One of my jobs was to make sure the lister bags [canvas water bags with spigots at the bottom] had water for these troops because we still had to treat them humanely. But to me, right then, the Germans weren't human. Here my best buddy had just been killed. These prisoners were arrogant, very arrogant. I'm looking at these POWs and thinking, "I'm giving you guys water and you just killed my buddy?" I had no sympathy for them because I knew what they had done. 

We once even went up the Seine River deep into France. A few weeks after D-Day, our skipper, LCDR Stratton, volunteered for this special mission to pick up some French resistance fighters. So we had to travel up the Seine, behind German lines, under the cover of darkness. We didn't know how deep the channel was and had been told that the channel was mined. We poked our way up without a light and when we got to a certain area, we got a signal. There was just a mess of French underground soldiers who, evidently, had been fighting for years. They were starved, unshaven, and wearing disheveled clothes. They were the FFI, the French Forces of the Interior. We picked them up and got out of there. 

Additional Duties 

Although I was a corpsman, I actually did quite a bit more. If they needed you to take care of casualties, you did that. If not, they would think nothing of telling us to help out elsewhere. You were assigned different places during battle stations [general quarters]. For awhile, I was assigned to a 20mm [anti-aircraft] gun as a loader. I was also on the annunciators which controlled the engines. The skipper was right above me on the conning tower. He would relay his orders to me. I had to repeat each order back to him. If he said, "All ahead one-third," I would say, "All ahead one-third, sir." 

I also remember being sent aft [to the rear of the ship] to the emergency steering room. No body wanted to go aft because that's the only place a torpedo could hit you. Aft, the LST had a 12-foot draft [the depth of the ship below the water line] while up forward it was between 7 and 8. We thought a torpedo had to have at least 10 or 12 feet of water to hit a ship. When we traveled in convoy under a submarine alert it seemed that the ship was front-heavy. Everybody would be up forward even if they didn't belong there. We felt sorry for the guys who were aft on emergency steering.
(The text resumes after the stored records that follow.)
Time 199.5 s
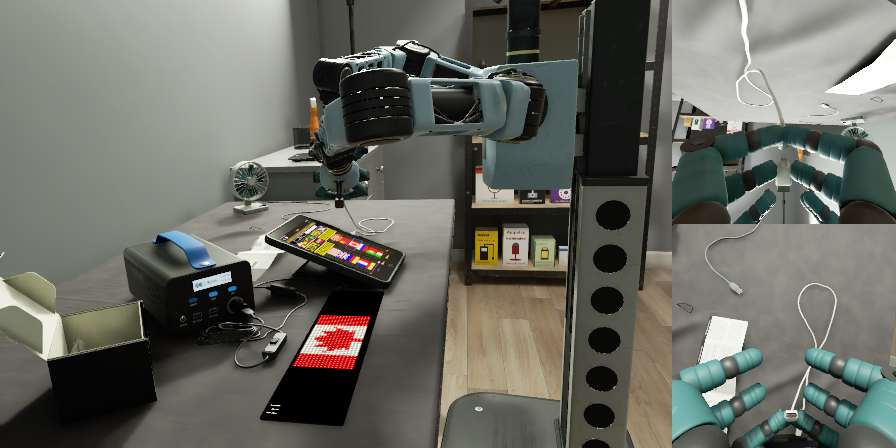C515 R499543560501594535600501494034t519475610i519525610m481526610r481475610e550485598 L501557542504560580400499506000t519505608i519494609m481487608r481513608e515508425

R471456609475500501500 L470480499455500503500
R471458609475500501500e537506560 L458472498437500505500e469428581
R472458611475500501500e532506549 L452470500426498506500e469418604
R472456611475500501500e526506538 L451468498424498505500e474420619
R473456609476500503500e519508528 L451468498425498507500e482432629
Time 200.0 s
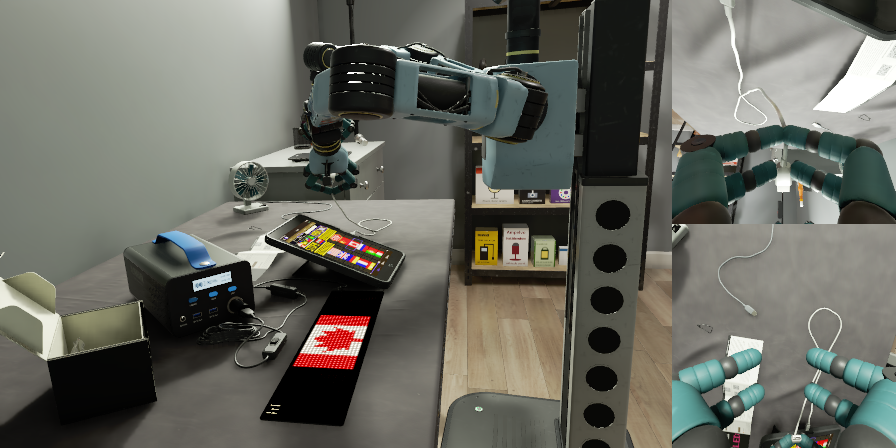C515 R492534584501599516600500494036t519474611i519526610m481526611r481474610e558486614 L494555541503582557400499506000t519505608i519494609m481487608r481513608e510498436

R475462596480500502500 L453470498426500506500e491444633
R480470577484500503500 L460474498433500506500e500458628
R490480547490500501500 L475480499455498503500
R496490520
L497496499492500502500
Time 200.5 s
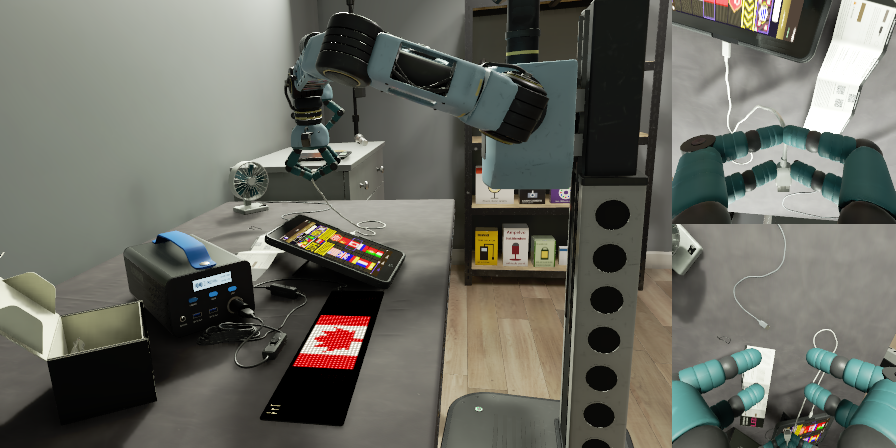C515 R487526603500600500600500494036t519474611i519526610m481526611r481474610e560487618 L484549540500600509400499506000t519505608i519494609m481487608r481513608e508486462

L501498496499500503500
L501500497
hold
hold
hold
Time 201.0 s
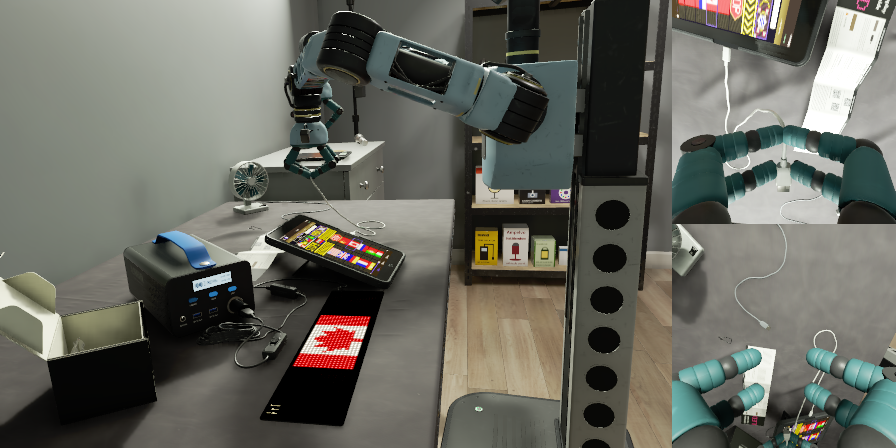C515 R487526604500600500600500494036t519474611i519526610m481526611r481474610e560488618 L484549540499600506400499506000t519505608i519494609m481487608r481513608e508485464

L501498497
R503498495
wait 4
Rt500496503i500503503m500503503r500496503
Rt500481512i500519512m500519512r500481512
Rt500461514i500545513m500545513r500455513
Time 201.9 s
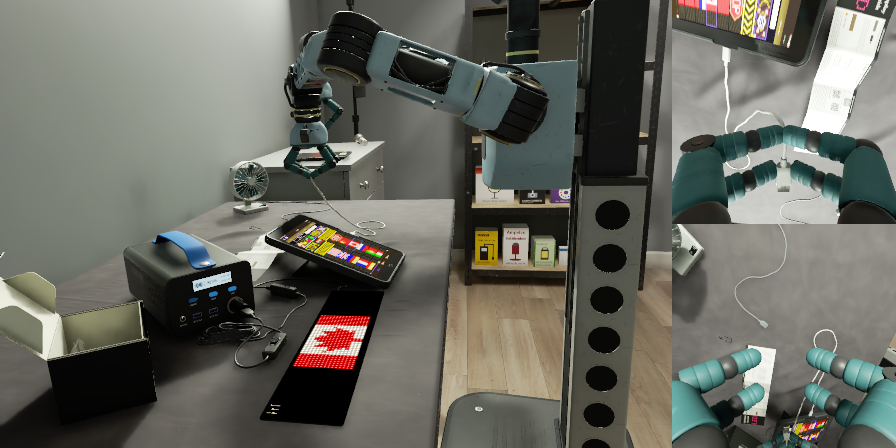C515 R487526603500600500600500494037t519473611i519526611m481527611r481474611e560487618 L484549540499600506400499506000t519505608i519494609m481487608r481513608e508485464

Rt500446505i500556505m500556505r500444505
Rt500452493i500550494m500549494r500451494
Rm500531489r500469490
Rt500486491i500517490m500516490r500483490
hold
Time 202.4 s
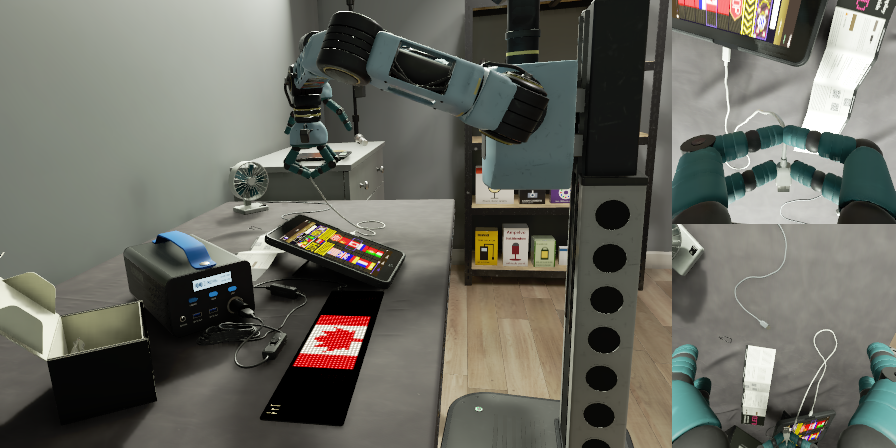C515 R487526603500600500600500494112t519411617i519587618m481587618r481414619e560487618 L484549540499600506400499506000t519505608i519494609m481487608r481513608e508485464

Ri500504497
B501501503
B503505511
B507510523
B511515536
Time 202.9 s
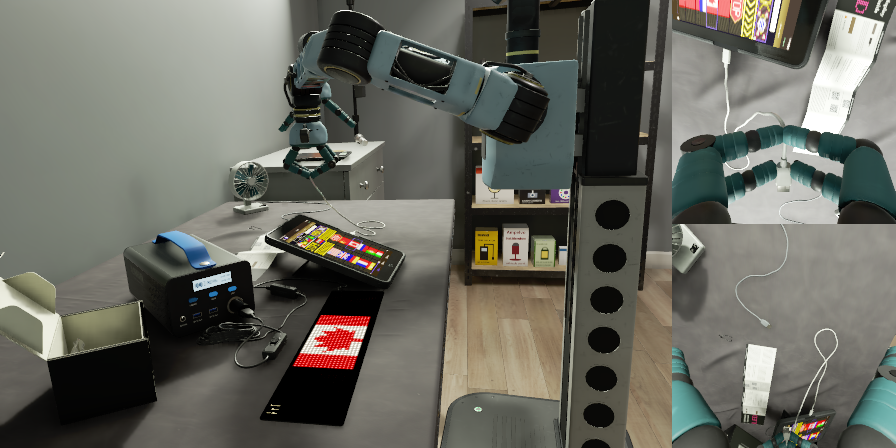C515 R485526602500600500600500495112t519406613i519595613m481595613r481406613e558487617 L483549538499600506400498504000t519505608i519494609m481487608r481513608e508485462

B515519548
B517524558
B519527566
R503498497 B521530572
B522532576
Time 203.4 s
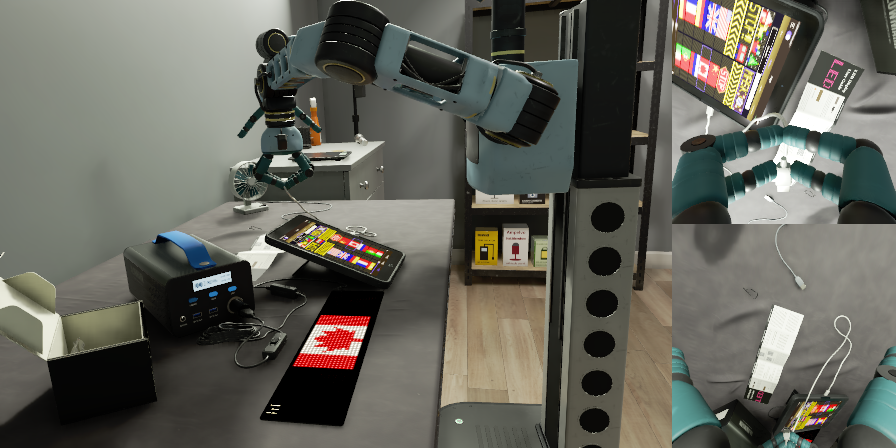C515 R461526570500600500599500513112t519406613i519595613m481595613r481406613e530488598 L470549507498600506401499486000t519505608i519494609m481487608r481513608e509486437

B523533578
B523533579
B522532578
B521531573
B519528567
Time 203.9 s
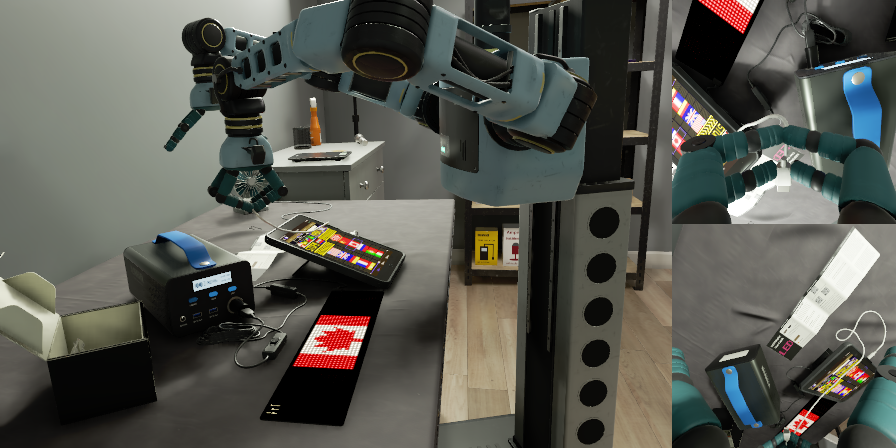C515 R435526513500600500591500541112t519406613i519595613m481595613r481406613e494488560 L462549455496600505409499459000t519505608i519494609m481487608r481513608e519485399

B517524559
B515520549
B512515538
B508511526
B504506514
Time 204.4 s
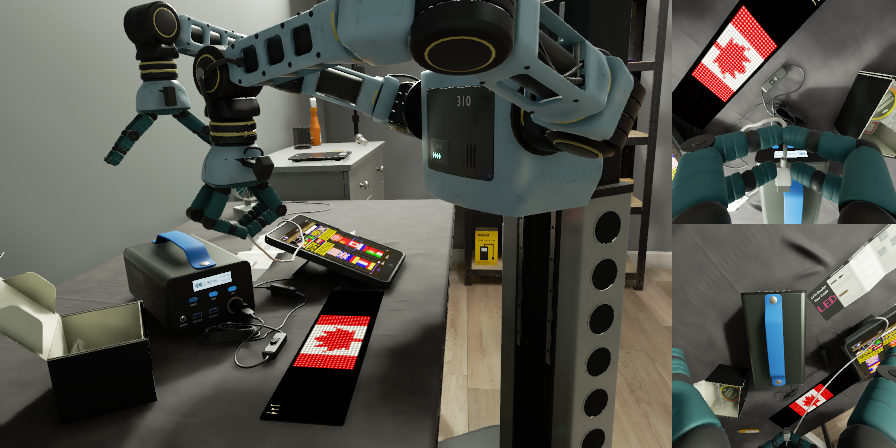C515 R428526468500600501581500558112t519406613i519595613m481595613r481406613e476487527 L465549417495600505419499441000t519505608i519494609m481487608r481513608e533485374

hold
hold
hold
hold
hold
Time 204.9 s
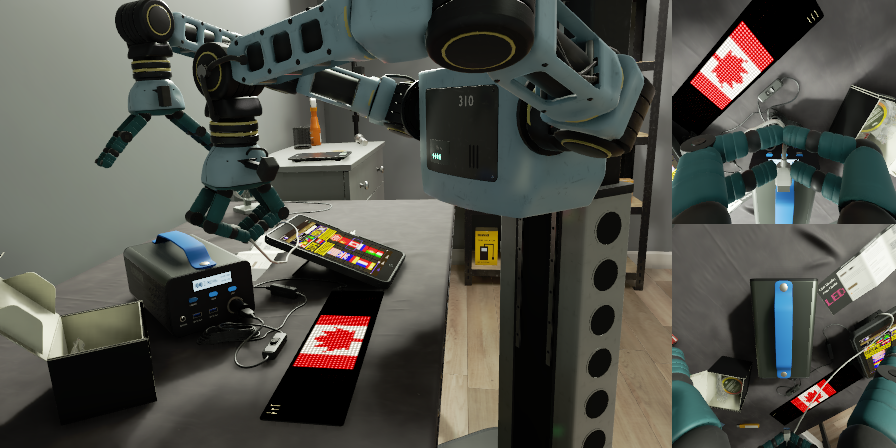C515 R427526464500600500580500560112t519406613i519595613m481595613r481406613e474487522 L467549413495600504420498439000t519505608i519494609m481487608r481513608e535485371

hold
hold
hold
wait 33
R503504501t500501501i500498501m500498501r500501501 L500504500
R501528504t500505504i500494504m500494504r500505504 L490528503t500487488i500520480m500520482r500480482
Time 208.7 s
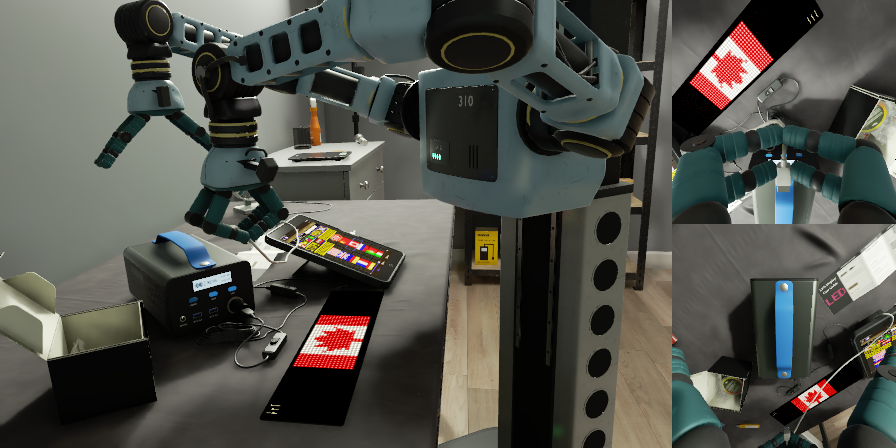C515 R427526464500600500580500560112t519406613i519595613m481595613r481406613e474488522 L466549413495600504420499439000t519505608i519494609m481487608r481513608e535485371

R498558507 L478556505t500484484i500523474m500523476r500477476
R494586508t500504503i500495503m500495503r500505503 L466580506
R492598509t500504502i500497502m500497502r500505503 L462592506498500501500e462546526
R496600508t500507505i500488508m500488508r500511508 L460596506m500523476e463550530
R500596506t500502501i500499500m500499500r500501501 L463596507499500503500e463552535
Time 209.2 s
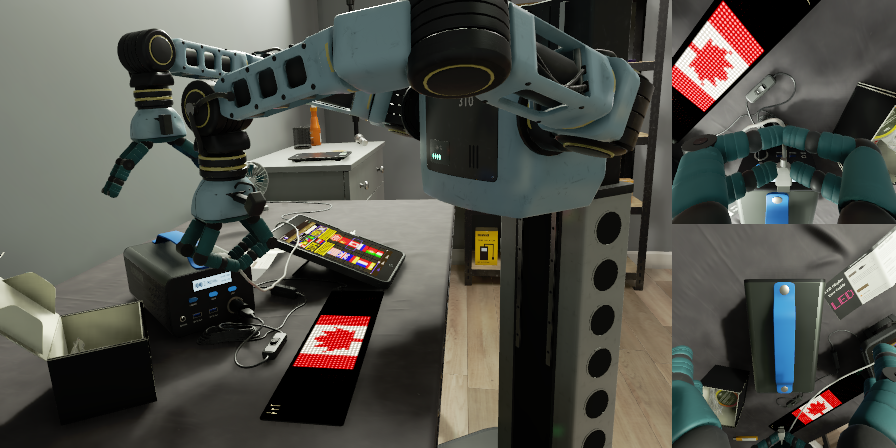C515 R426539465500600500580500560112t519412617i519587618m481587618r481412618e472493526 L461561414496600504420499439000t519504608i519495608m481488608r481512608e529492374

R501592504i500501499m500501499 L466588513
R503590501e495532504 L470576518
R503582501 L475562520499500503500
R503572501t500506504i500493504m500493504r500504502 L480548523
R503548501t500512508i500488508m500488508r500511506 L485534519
Once a torpedo hit an LST you were done, forget it. 

After VE-Day 

After the war in Europe ended, I was told they would put me in [recommended him] for a chief petty officer but that I would have to leave the ship. I refused the promotion offer, just wanting to go home. After loading some cargo at Belfast, Ireland, we headed across the Atlantic. Don't ever cross the North Atlantic in an LST. Those waves were 60 or 70 feet high. We couldn't sleep without tying ourselves into our bunks. Often we would lose sight of the convoy because the waves and swells were so high. I would stand on the stern and watch the front end of the ship bend. I was surprised it didn't crack. 

After a leave in New Orleans and home I found that I had been assigned to another ship, an LCI (landing craft, infantry), that was to participate in the invasion of Japan. This was not good. An LCI would be there right at the first firing--at H-hour minus one. I just didn't want to go back to the thick of the fighting. I was on the bus to go from Philadelphia to board the LCI in Norfolk, when the [atomic] bomb was dropped. I got on the ship but never went to the Pacific as the war ended. At that time I had enough points to get out. They assigned me to Lido Beach, Long Island [New York], and from there I went home. 

I didn't like the amphibs at the beginning but I was proud I served on an LST. It was an experience. I was a young kid and everything was an adventure to me. I wouldn't have missed it for the world.